During the hot months it is a great delight to sit on the veranda, enjoying the cool of the evening and observing how the outlines of objects gradually become blurred (Shōnagon 200).
This is definitely a book of careful observations. It doesn't surprise me that Molly felt most connected with the lists of things from the natural world. That's one of the aspects of Shōnagon as a "character" that interest me... she is the sort of woman who keenly feels the difference between "the moist, gentle wind" of the Third Month and "the cool, rainy wind in the Eighth and Ninth Months" (Shōnagon 193). That's not a distinction I personally can relate to, but I enjoy becoming immersed in a voice that does.
Shōnagon's certainly not always likable... she can be snobby and at times cruel.
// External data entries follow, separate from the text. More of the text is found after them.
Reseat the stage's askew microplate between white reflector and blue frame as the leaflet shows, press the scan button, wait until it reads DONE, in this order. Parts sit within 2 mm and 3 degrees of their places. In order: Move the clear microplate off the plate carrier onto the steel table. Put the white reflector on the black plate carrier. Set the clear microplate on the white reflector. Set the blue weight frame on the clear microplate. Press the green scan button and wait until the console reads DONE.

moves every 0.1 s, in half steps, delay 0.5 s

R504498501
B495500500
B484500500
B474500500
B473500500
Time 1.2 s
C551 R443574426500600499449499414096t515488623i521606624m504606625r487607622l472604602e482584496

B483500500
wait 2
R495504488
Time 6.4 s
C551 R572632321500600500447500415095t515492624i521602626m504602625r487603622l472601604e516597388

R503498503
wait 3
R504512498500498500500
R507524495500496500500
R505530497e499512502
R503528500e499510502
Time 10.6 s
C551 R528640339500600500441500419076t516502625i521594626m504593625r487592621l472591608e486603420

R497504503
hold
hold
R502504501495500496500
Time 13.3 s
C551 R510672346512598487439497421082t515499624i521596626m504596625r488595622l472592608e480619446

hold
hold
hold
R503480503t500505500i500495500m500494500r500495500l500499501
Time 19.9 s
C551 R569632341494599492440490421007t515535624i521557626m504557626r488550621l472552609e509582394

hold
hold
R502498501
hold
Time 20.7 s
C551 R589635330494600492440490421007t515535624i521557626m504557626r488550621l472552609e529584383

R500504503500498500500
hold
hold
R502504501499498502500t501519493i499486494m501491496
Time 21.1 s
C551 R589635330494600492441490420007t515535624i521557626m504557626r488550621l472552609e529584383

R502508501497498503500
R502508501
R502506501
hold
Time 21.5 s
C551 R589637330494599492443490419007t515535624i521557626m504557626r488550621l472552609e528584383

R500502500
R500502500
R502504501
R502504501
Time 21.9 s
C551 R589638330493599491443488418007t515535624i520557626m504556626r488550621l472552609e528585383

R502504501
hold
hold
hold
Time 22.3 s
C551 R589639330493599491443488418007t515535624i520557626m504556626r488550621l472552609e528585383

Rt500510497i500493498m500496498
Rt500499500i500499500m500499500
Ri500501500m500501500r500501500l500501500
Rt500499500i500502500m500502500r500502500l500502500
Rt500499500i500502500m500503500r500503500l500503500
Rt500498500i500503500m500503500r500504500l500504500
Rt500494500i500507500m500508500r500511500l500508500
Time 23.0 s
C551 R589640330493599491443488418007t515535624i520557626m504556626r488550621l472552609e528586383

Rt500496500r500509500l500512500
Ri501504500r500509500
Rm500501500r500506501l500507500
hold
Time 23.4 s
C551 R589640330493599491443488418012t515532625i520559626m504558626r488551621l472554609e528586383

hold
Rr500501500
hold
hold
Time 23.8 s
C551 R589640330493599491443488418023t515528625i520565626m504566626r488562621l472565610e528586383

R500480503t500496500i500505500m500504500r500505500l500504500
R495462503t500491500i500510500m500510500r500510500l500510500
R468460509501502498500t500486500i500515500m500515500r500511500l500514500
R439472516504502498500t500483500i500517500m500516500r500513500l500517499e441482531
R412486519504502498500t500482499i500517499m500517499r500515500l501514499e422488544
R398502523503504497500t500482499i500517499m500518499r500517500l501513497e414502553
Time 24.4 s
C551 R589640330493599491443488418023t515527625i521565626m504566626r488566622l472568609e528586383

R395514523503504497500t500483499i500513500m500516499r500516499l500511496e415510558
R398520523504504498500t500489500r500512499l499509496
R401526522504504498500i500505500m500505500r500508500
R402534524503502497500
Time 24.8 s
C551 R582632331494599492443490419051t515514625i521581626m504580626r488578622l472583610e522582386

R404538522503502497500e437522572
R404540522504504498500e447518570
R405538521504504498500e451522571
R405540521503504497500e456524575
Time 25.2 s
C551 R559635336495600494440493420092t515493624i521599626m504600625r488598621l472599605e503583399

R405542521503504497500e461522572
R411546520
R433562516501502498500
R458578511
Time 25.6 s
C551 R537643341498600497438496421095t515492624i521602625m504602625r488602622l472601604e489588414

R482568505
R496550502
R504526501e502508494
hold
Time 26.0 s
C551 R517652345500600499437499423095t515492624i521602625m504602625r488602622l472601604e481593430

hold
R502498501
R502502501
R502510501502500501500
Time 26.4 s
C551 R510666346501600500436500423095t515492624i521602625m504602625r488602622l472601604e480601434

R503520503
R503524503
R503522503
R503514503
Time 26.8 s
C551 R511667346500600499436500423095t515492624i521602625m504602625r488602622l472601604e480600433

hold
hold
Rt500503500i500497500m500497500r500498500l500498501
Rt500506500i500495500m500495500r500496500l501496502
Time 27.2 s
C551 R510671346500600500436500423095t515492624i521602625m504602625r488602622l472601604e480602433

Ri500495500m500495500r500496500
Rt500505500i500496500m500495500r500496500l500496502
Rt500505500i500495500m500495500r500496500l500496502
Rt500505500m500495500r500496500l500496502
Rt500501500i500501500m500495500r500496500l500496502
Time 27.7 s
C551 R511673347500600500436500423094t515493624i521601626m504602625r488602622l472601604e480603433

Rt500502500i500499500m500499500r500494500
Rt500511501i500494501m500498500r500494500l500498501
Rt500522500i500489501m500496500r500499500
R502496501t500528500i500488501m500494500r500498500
One of the more hilarious moments for me is in her list of "Unsuitable Things" where she bemoans the elegant effect falling snow can give to simple houses that don't deserve it:
Snow on the houses of common people. This is especially regrettable when the moonlight shines down on it (Shōnagon 71).
I must confess that my primary interest lies more in these aspects of character... and especially relationships. I found the courtroom and bedroom politics fascinating! I wish I could appreciate the plum blossoms and the child eating strawberries half as much as the lover sneaking away with dawn's dew... but it just doesn't hold the same appeal! The observations and images leant the book beauty, the gossip kept me reading :)
I usually do remember books pretty accurately, which is why The Tale of Genji's disappearance from the memory banks is particularly disturbing. But I guess I didn't connect with the book too powerfully in my younger years. Maybe someday I'll return to it... but for now I'm pretty excited about reading Basho alongside Kimiko Hahn's Narrow Road to the Interior: Poems. And since we might be doing Hahn as a group when it's Molly's turn to host, Matsuo Basho's Narrow Road to the Interior: And Other Writings going to occupy my next "Japanese literature slot" when I've sifted through some more Woolf and tattoo research books...
Here's one last quote to leave us all with:
When I woke up late at night, the moonlight was pouring in through the window and shining on the bed-clothes of all the other people in the room. Its clear white brillance moved me greatly. It is on such occasions that people write poems (Shōnagon 213).
cited: Shōnagon, Sei. The Pillow Book of Sei Shōnagon. Trans. Ivan Morris. New York: Columbia University Press, 1991.